El italiano suspiró. Los miembros de la Compañía tenían la cabeza dura y no valía la pena intentar rebatirles.

—¿Y crees que vale la pena matar por esto?

—¿Es que no entiendes la gravedad de lo que te acabo de contar? —replicó Robin muy serio.

—Ni siquiera saben si son Sus huesos. En cuanto al Evangelio, podría haberlo escrito cualquiera. Sabes perfectamente que la autoría de los Evangelios, apócrifos o canónicos, nunca se ha determinado rigurosamente. También se atribuyó a Moisés la autoría del Pentateuco, donde narra su propia muerte, caramba. Todo es confuso. Nadie sabe nada. —El inglés pataleaba el suelo frenéticamente—. Por muy grave que sea, no vale cuatro muertes, Robin.

—No me meto en las decisiones estratégicas —se justificó el jesuita lavándose las manos.

—Estamos en el mismo barco. Nada de esto justifica el secuestro del hijo de Ben Isaac. Espero sinceramente que no sea la víctima número cinco.

El inglés le miró con expresión de sorpresa.

—Nosotros no hemos secuestrado al hijo de Ben Isaac.

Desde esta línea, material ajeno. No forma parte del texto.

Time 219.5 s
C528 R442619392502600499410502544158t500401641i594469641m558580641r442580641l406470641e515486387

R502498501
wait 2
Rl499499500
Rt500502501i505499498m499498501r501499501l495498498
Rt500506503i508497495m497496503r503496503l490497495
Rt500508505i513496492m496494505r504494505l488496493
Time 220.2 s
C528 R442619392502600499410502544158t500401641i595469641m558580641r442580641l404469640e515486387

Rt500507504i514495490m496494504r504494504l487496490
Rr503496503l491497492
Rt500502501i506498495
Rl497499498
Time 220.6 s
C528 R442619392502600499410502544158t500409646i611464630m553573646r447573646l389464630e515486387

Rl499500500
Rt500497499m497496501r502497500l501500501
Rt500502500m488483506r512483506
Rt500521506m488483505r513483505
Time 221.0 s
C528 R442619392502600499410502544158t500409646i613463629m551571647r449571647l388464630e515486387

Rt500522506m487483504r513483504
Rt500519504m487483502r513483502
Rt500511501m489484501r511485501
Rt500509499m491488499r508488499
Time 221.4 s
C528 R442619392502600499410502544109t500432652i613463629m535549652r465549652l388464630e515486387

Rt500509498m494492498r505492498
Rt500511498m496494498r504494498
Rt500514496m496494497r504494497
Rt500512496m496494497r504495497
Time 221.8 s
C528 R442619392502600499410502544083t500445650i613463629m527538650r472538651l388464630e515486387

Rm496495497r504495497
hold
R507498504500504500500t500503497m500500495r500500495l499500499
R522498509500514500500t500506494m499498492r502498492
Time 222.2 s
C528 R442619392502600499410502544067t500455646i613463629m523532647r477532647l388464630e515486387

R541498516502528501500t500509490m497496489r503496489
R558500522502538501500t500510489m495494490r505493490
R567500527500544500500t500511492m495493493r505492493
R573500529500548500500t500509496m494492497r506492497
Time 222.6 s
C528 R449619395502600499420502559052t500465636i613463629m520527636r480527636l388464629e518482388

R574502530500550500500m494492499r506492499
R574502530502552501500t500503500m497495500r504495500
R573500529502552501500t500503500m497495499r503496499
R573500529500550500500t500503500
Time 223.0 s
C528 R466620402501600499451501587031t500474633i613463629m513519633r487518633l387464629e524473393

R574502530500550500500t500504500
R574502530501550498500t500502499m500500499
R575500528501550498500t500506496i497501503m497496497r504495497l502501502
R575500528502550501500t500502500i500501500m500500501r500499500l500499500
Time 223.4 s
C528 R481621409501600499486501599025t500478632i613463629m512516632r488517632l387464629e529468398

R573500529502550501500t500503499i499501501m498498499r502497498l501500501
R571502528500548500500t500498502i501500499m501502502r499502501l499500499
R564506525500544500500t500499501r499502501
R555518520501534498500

—Déjate de bromas, Robin —protestó Rafael—. Han matado a cuatro de los caballeros y han secuestrado al hijo del judío. No vale la pena negarlo. Y menos después de todo lo que me has contado.

Estaba visiblemente irritado.

—Rafael, te doy mi palabra de que no tenemos nada que ver con el secuestro de su hijo. Al menos, que yo sepa y, normalmente, suelo saber.

El italiano se levantó. Seguía acalorado y con el corazón desbocado. Miró el reloj y vio que marcaba las doce y media.

—Creo que por hoy está bien.

—Siempre es un placer servir a un enviado del sumo pontífice, aunque nos apunte con un arma a la cabeza —ironizó Robin.

—¿Cómo va a acabar esto?

—¿Quieres saber lo que he descubierto en todos estos años de experiencia? —El inglés hizo una pausa para avivar la curiosidad de su interlocutor—. Al final siempre sale todo bien.

Rafael se dirigió a la puerta.

—Esperemos que sí.

—Para ti será fácil hacer una predicción —dijo el inglés al tiempo que se acercaba al escritorio y descolgaba el auricular del teléfono—. No esperarás salir de aquí con vida después de todo lo que te he contado, ¿verdad? —Alguien respondió al otro lado de la línea—. Tenemos una fuga. Código rojo.